Many health care experts and journalists, including me, felt that the month of October would be the key barometer of the success of Healthcare.gov, the online health insurance marketplace that is a cornerstone of the Affordable Care Act.
But as days became weeks, and the problems plaguing the website stubbornly went unfixed, the question now is whether the administration can make the website work well by the end of this month and salvage the president’s signature achievement. If Healthcare.gov, which handles health insurance enrollment for 36 states, is working well at the end of this month, it will leave consumers just two weeks to choose plans if they want them to take effect on Jan. 1, 2014.
In other words, November is the new October.
The din of partisan accusations and counter-accusations is deafening and only getting louder. But in the interest of finding out what’s really happening on the ground, I consulted Kip Piper, who advises large health care organizations on Medicare, Medicaid, and health reform policy, finance and business strategy.
Piper has served as senior advisor to the administrator of the Centers for Medicare and Medicaid Services (CMS), Wisconsin state health administrator, director of the Wisconsin Medicaid program, a senior Medicare budget officer at the White House Office of Management and Budget, among other roles. He is articulate and clear-headed.
Q. So Kip, here we are a month into the rollout of the insurance marketplaces. Is it as bad as we’ve been reading?
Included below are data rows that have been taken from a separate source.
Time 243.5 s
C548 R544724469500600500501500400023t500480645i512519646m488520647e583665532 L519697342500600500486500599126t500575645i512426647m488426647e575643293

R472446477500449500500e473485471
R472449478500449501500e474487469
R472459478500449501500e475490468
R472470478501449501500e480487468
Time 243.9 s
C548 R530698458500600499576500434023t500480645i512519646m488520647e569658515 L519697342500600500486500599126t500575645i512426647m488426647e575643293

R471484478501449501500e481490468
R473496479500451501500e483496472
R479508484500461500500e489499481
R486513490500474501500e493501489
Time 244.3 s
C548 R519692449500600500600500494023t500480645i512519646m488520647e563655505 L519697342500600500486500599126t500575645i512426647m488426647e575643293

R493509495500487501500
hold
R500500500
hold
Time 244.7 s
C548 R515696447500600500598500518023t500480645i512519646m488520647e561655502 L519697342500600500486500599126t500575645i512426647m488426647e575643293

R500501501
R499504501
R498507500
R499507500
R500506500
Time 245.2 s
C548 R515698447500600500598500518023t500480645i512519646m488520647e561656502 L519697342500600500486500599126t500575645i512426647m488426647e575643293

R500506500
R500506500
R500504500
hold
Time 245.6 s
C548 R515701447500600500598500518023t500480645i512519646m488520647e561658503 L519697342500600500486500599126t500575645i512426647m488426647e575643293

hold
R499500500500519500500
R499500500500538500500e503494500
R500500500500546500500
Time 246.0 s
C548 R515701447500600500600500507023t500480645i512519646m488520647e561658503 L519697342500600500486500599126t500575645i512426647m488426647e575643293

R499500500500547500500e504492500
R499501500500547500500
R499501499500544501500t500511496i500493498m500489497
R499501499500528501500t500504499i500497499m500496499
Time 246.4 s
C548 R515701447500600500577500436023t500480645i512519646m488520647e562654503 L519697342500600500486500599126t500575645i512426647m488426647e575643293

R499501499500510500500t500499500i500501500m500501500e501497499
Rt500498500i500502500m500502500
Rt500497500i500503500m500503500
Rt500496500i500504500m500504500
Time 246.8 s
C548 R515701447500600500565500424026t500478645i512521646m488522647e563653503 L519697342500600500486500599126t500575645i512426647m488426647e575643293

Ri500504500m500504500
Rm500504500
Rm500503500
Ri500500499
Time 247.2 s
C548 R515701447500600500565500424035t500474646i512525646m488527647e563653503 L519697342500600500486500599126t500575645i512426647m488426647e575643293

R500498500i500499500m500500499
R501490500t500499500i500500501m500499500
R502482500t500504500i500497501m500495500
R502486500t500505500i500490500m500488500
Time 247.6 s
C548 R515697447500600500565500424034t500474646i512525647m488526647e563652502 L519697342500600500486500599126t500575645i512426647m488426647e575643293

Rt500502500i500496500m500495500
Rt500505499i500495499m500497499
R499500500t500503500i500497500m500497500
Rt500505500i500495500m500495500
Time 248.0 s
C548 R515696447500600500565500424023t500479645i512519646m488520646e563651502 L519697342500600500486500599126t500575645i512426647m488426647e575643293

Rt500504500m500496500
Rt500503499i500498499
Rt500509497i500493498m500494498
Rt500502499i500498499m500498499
A. Actually, it’s far worse. The system was not ready for October 1, nor was it likely ever going to be ready by then given the cascade effect of earlier decisions, such as the delay in issuing rules during the election, the decision to manage the project in-house without a systems integrator, the delay in hiring contractors, the lack of genuine testing, the decision to not allow window shopping, and the sheer mind-numbing complexity of a law that’s a veritable minefield of controversies and tricky problems requiring solutions.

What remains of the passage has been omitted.